The WARC file format is used extensively in web archiving software, but most people aren't familiar with it because crawling and replay tools tend to hide the nitty gritty details of how to use it. This can make it somewhat difficult to use WARC data directly in analysis and research where you want to query and interact with the collected web archive data. warcdb tries to make analyzing WARC data easier by allowing you to import it into an SQLite database, and then letting you use SQL and other SQLite tools like Datasette to analyze the WARC data.
$ pip install warcdb
Once installed you should have a warcdb utility available on the command line. warcdb takes a few subcommands that let you interact with the database.
Create a warcdb database with the default name warc.db
in the current working directory using two WARC files:
$ warcdb add warc1.warc.gz warc2.warc.gz
Create a warcdb database with a specific name and location:
$ warcdb --db /path/to/my/warcdb/archive.sqlite3 add warc1.warc.gz
Adding another WARC file to the existing database can be achieved using the same add
command:
$ warcdb add warc3.warc.gz
List the WARC files that have been added to a database (looking in the current working directory for warc.db
:
$ warcdb list
Or listing the WARC files in a specific database:
$ warcdb --db /path/to/my/warcdb/archive.sqlite3 list
You can use any tools that can interact with SQLite to query the data. For
example you can use the sqlite3
command line tool print out the database
schema:
$ sqlite3 warc.db
sqlite> .schema
CREATE TABLE [files] (
[id] INTEGER PRIMARY KEY,
[filename] TEXT,
[created] TEXT
);
CREATE TABLE [records] (
[id] INTEGER PRIMARY KEY,
[file_id] INTEGER,
[warc_record_id] TEXT,
[warc_type] TEXT,
[warc_content_length] INTEGER,
[warc_date] TEXT,
[warc_concurrent_to] TEXT,
[warc_block_digest] TEXT,
[warc_payload_digest] TEXT,
[warc_ip_address] TEXT,
[warc_refers_to] TEXT,
[warc_refers_to_target_uri] TEXT,
[warc_refers_to_date] TEXT,
[warc_target_uri] TEXT,
[warc_truncated] TEXT,
[warc_warcinfo_id] TEXT,
[warc_filename] TEXT,
[warc_profile] TEXT,
[warc_identified_payload_type] TEXT,
[warc_segment_number] TEXT,
[warc_segment_origin_id] TEXT,
[warc_segment_total_length] INTEGER,
[http_status] TEXT,
[http_content_type] TEXT,
[http_server] TEXT,
[http_date] TEXT,
[http_content_length] TEXT,
[http_headers] TEXT,
[http_payload] BLOB,
[warcio_offset] INTEGER,
[warcio_length] INTEGER
);
All the WARC records are stored in the same table, but not all the columns will be populated depending on the warc_type
which corresponds to the records WARC-Type
: request, response, info, etc.
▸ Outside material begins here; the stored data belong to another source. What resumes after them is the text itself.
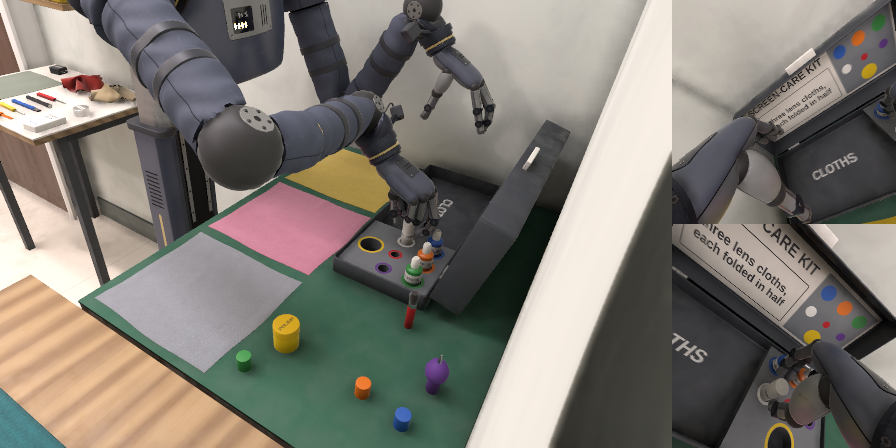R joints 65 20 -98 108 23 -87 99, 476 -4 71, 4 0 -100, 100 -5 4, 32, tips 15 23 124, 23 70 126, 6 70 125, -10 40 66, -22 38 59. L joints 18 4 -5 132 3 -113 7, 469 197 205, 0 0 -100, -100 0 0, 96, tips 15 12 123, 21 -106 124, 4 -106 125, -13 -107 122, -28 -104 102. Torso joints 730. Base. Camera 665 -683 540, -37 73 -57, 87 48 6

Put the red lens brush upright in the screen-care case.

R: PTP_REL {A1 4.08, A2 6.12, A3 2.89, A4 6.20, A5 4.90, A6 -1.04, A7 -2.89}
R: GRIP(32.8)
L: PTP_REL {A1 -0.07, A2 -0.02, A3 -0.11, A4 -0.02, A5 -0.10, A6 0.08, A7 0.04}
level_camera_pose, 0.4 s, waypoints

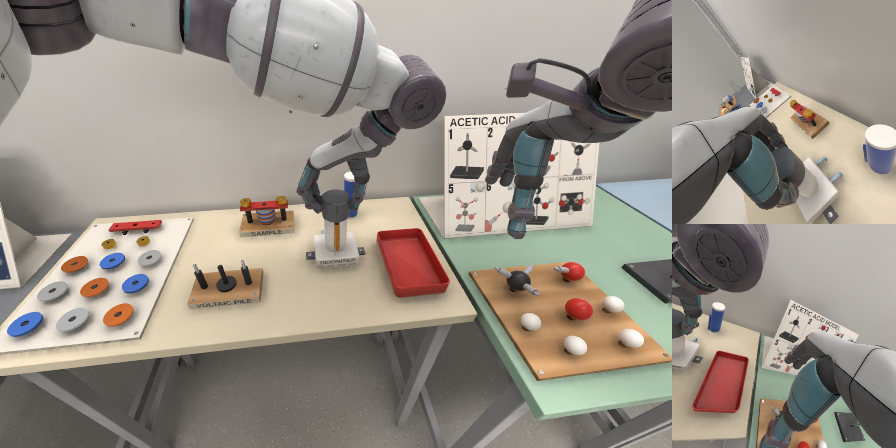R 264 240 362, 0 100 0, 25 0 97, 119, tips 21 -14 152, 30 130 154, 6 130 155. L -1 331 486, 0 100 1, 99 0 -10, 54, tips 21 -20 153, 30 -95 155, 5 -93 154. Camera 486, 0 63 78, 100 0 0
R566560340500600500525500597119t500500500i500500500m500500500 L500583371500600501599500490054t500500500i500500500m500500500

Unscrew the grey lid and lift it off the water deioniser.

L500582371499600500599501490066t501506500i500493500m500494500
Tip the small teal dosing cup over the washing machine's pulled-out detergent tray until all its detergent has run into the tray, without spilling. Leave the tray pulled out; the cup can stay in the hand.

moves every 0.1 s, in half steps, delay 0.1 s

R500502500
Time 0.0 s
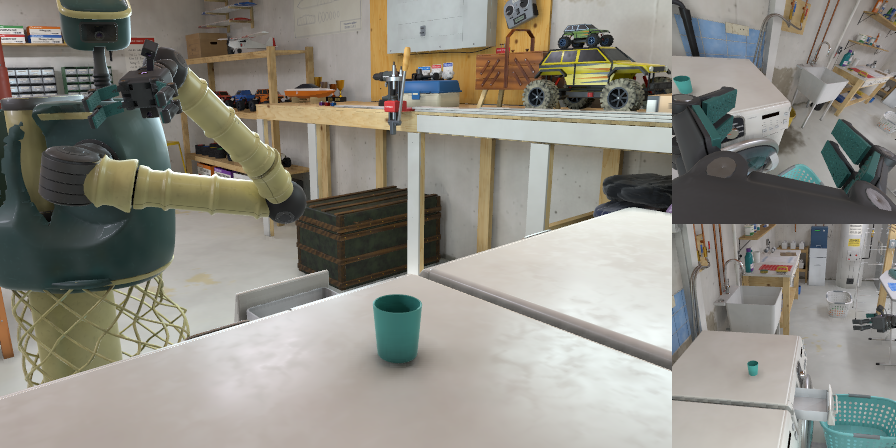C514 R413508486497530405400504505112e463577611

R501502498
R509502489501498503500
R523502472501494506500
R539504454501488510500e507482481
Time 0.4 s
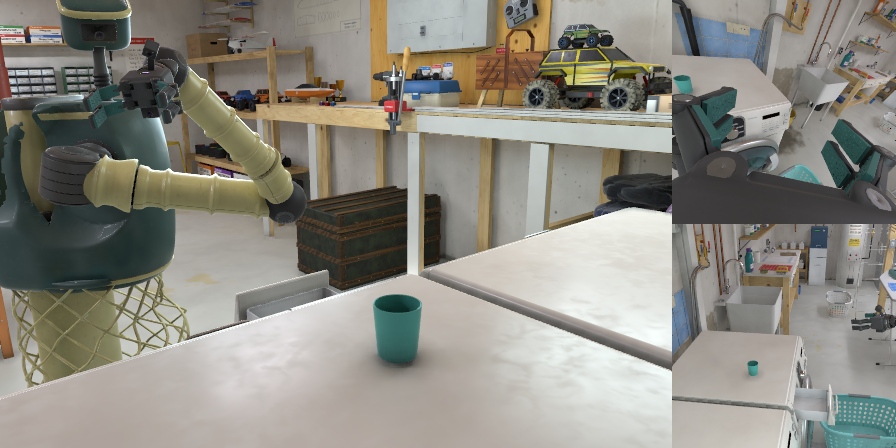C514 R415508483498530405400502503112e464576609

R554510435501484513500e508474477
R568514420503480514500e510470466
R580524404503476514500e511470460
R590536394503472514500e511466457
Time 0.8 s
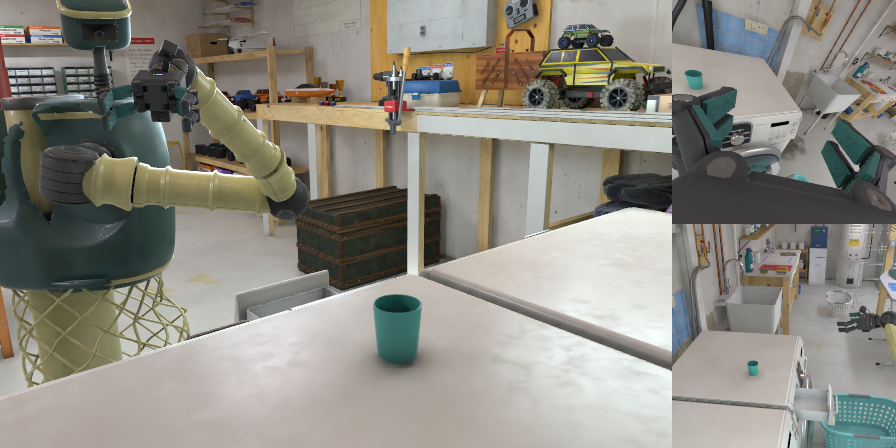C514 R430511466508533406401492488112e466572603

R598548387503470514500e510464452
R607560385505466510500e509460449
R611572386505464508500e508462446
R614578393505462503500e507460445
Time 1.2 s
See the WARC Specification for details.
Most of the columns in the records
table come directly from the WARC Specification, however some HTTP headers have also been extracted to help in using the data, these are prefixed with http_
. This also includes the payload of the HTTP response. The warcio_offset
and warcio_length
columns contain integers that reference where in the original WARC data the record can be found.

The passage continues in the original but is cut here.